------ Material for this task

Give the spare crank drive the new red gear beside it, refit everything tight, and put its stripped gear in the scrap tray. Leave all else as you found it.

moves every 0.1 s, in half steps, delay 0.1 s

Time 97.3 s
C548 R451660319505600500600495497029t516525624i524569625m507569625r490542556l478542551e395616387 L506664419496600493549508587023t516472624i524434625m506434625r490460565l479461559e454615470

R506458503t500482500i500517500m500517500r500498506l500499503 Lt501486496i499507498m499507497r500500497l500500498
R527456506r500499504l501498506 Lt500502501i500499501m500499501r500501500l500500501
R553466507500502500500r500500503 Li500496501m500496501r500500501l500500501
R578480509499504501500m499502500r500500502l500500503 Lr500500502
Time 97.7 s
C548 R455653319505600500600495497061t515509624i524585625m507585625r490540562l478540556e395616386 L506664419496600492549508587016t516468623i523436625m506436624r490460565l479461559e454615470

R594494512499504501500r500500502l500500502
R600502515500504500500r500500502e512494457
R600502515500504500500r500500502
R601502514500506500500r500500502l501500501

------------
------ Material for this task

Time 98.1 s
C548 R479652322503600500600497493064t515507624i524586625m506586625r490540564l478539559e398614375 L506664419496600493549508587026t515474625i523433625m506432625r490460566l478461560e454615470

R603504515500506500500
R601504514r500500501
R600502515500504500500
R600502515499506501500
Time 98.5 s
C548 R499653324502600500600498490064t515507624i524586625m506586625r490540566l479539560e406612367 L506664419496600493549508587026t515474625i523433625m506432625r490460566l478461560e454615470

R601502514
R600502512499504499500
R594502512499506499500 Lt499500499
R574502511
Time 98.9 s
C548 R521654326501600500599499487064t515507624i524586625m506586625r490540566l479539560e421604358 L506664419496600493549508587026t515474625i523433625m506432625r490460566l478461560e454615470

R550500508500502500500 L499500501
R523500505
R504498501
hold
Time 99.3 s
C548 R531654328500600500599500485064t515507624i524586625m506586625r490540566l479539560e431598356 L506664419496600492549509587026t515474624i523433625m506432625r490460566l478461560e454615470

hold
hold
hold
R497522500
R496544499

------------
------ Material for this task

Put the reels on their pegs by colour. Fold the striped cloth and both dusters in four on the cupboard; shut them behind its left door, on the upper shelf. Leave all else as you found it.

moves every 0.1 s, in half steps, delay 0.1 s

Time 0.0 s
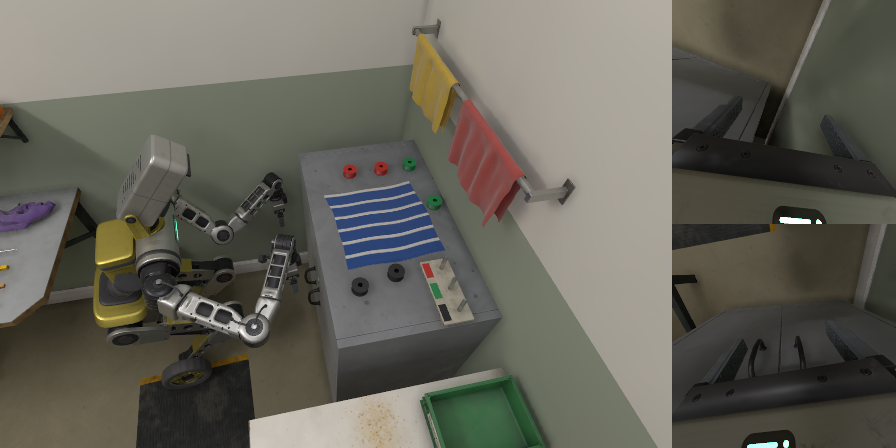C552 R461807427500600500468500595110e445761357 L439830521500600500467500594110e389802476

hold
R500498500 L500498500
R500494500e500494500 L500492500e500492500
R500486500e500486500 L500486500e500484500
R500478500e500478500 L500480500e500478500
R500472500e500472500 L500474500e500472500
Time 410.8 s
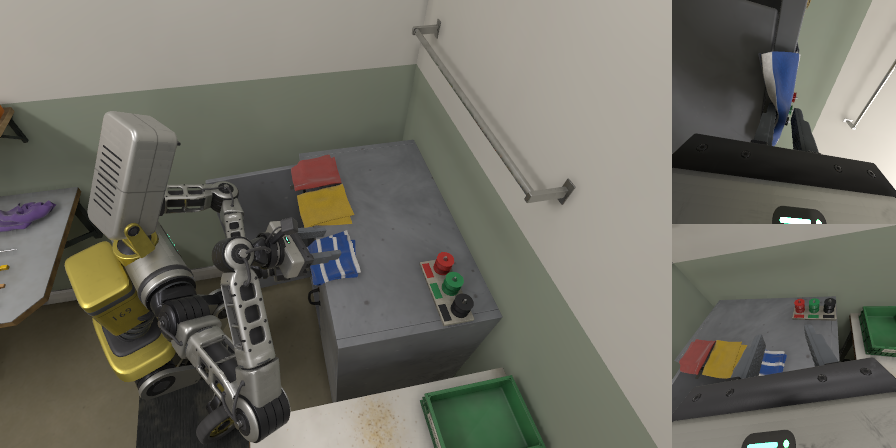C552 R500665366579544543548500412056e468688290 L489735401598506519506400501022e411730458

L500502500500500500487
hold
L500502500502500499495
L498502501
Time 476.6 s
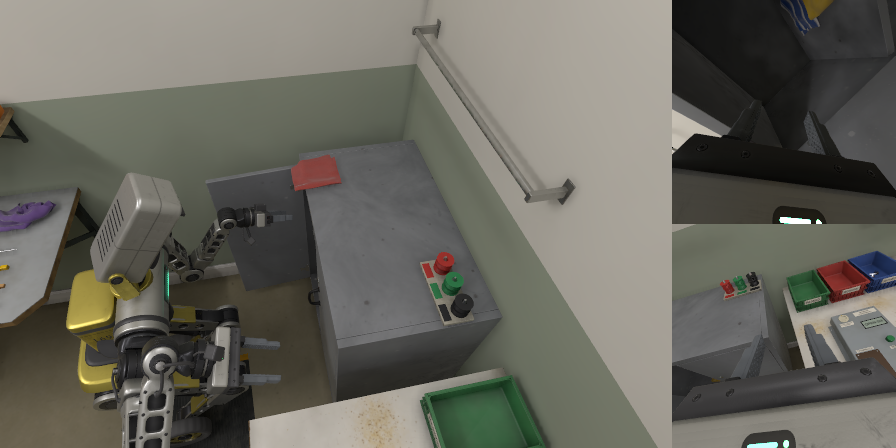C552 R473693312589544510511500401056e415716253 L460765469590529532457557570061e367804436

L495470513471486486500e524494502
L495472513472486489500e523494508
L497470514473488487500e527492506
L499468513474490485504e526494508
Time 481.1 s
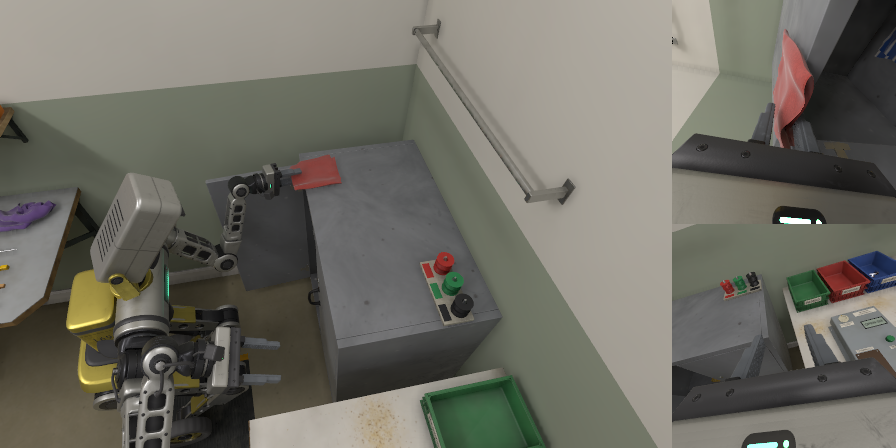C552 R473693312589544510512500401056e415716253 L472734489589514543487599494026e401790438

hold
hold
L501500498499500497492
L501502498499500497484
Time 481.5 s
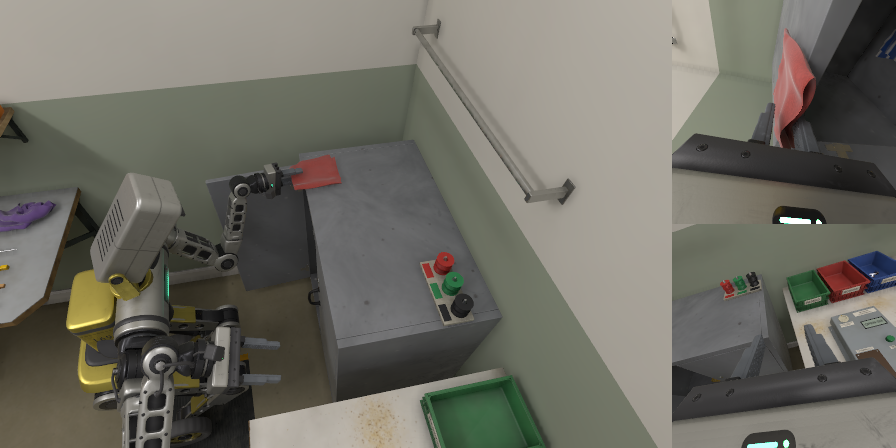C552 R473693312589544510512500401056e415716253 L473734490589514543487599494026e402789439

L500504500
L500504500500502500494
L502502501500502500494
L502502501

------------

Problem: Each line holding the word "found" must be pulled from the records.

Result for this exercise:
Give the spare crank drive the new red gear beside it, refit everything tight, and put its stripped gear in the scrap tray. Leave all else as you found it.
Put the reels on their pegs by colour. Fold the striped cloth and both dusters in four on the cupboard; shut them behind its left door, on the upper shelf. Leave all else as you found it.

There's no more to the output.